Date de publication: 5 décembre 2017.
Les mécanismes sous-jacents aux réactions aiguës d’allergie alimentaire n’ont, à ce jour, pas été pleinement caractérisés. Nous profilons le transcriptome dynamique des réactions allergiques aiguës aux arachides en utilisant des échantillons séquentiels de sang périphériques prélevés auprès de 19 enfants avant, pendant, et après un essai randomisé, en double aveugle, contrôlé contre placebo, de consommation orale d’arachides. Nous identifions les gènes qui ont manifesté des changements d’expression déclenchés par l’arachide, mais pas par le placebo, pendant les réactions allergiques aiguës aux arachides. L’analyse réseau révèle que ces gènes contiennent des réseaux de coexpression pour la réaction de la phase aiguë et pour les processus pro-inflammatoires. L’analyse des facteurs clés identifie six gènes (LTB4R, PADI4, IL1R2, PPP1R3D, KLHL2, et ECHDC3) qui modulent de manière causale l’état des réseaux corégulés en réponse aux arachides. L’analyse de déconvolution leucocyte identifie des changements dans les populations de neutrophiles, de lymphocytes T CD4+ naïfs, et de macrophages pendant l’ingérence d’arachides. Des analyses effectuées sur 21 sujets supplémentaires qui étaient allergiques aux arachides répliquent les principales conclusions. Ces résultats révèlent les gènes clés, les processus biologiques, et les types de cellules que peuvent être ciblés pour l’étude mécaniste et le ciblage de la thérapeutique d’allergie aux arachides.
Introduction
L’allergie aux arachides est un problème clinique de santé publique qui affecte 2 à 5% de nos enfants en âge de scolarité, avec des preuves de prévalence croissante. L’allergie aux arachides est définie comme un effet négatif sur la santé résultant d’une réponse immunitaire spécifique qui se produit de manière reproductible lors de l’exposition à l’arachide, menant à des symptômes aigus tels que des ruches, des enflures, une gêne respiratoire, des problèmes cardiovasculaires, un trouble gastro-intestinal, et/ou l’anaphylaxie qui peut être mortelle. Le développement d’allergie aux arachides implique une déviation de la tolérance immunitaire muqueuse et cutanée, qui fait que les antigènes alimentaires présentés par les cellules présentatrices d’antigènes mènent à une réponse négative biaisée des cellules Th2, l’amorçage des cellules effectrices immunitaires innés, et la modification du milieu cytokine de manière à ce que l’exposition aux antigènes spécifiques aux allergènes alimentaires provoque des réactions aiguës médiées par l’IgE. En plus des symptômes immédiats de la réponse allergique, l’allergie aux arachides a des effets plus étendus sur le long terme, impactant la nutrition, la santé émotionnelle, et le mode de vie. Il n’y a actuellement aucun remède contre l’allergie aux arachides, et notre compréhension de sa causalité et de sa pathobiologie reste limitée.

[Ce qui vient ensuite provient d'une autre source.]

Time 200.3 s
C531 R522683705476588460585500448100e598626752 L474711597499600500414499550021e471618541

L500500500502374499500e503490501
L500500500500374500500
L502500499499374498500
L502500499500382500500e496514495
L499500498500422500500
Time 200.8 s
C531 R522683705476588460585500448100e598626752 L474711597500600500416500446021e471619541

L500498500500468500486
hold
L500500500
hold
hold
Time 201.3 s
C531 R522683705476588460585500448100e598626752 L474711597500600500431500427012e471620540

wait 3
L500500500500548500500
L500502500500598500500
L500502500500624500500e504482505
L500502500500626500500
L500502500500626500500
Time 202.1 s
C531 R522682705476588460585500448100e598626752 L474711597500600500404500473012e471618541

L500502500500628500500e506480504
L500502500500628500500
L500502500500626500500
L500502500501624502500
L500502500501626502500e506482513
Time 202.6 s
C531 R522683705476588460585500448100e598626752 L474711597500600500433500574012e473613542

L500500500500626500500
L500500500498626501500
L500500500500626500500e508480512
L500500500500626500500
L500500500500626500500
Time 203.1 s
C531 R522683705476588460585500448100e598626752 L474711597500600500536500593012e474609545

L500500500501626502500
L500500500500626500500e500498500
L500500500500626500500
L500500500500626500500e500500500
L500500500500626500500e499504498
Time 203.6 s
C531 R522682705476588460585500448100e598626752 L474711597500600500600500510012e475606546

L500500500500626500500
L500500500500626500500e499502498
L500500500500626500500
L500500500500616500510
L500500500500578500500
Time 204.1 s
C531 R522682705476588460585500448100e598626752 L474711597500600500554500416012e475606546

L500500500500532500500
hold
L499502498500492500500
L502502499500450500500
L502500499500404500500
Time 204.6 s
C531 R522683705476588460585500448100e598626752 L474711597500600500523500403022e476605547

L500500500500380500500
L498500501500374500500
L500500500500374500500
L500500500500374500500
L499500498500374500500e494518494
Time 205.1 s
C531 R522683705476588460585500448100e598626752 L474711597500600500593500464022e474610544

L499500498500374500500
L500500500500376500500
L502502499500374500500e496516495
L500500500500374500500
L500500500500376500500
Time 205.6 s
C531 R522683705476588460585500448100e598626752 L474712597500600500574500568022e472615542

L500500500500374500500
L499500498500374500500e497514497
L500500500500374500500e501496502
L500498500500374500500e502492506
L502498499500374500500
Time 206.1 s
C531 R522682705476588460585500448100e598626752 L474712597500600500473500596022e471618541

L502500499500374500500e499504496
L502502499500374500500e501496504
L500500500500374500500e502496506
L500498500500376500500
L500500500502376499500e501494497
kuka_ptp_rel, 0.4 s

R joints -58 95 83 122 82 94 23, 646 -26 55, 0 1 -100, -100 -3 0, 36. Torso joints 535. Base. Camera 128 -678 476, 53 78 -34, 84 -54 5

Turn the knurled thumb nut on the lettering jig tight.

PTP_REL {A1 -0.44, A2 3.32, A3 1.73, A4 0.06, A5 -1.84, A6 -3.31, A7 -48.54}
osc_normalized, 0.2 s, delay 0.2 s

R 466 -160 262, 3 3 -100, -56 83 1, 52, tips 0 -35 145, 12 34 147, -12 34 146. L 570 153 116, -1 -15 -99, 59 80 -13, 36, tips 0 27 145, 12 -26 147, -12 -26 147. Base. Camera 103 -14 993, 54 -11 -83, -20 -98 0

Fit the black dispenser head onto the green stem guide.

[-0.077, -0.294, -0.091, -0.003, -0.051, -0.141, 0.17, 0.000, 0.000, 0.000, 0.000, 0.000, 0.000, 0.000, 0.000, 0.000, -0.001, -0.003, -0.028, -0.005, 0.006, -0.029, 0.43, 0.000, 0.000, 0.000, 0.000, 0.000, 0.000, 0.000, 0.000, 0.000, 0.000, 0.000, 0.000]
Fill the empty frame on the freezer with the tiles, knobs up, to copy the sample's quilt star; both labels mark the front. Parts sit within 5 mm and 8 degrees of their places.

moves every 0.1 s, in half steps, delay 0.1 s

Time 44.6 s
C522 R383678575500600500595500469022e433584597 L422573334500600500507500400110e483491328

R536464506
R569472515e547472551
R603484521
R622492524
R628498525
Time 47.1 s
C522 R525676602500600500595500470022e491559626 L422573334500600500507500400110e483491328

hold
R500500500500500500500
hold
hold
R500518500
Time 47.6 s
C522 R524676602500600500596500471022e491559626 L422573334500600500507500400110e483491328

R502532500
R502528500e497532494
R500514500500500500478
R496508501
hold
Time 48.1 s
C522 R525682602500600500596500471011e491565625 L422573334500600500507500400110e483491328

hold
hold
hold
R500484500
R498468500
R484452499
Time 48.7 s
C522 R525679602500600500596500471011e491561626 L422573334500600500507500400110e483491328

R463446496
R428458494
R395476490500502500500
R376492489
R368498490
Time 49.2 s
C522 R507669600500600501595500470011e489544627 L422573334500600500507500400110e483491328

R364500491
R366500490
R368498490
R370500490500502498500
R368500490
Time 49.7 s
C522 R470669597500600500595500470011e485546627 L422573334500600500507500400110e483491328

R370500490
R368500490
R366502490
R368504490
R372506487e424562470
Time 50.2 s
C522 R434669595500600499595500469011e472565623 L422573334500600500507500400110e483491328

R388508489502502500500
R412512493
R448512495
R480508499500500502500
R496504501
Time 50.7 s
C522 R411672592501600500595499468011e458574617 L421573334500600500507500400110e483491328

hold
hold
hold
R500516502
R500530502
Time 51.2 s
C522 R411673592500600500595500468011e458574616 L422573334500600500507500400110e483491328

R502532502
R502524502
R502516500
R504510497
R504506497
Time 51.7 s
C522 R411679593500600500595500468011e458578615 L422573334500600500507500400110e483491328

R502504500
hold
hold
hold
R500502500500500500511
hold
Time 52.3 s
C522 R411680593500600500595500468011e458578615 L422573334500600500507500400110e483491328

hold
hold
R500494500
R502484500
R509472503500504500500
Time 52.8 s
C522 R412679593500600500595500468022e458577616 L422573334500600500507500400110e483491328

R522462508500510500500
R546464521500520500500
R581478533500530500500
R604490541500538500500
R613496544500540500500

Les études d’expression génique sur des individus souffrant d’allergies alimentaires ont fourni quelques aperçus des potentiels processus moléculaires sous-jacents à l’allergie aux arachides. Les gènes exprimés différentiellement et identifiés chez les individus souffrant d’allergies alimentaires indiquent que les perturbations sous-jacentes des processus du système immunitaire contribuent au développement de l’allergie alimentaire. Par exemple, le profil d’expression génique de tout le transcriptome dans les lymphocytes T CD4+ stimulés extraits d’individus allergiques à l’enfance avant le début de la maladie, et la correspondance avec les individus de contrôle non allergiques, a révélé des différences significatives d’expression pour plus de 2000 gènes, qui ensemble, représentent une signature de capacité réduite de prolifération des lymphocytes T chez les individus allergiques. Les comparaisons des niveaux d’expression génique dans les cellules mononucléées circulant du sang périphérique entre 17 adultes allergiques aux fruits et/ou aux latex et quatre sujets de contrôles ont révélé des différences globales à l’état de repos, y compris l’expression différentielle de gènes impliqués dans la signalisation des cytokines des lymphocytes T auxiliaires. Une dysrégulation de gènes impliqués dans divers processus immunitaires a aussi été signalée dans d’autres maladies allergiques.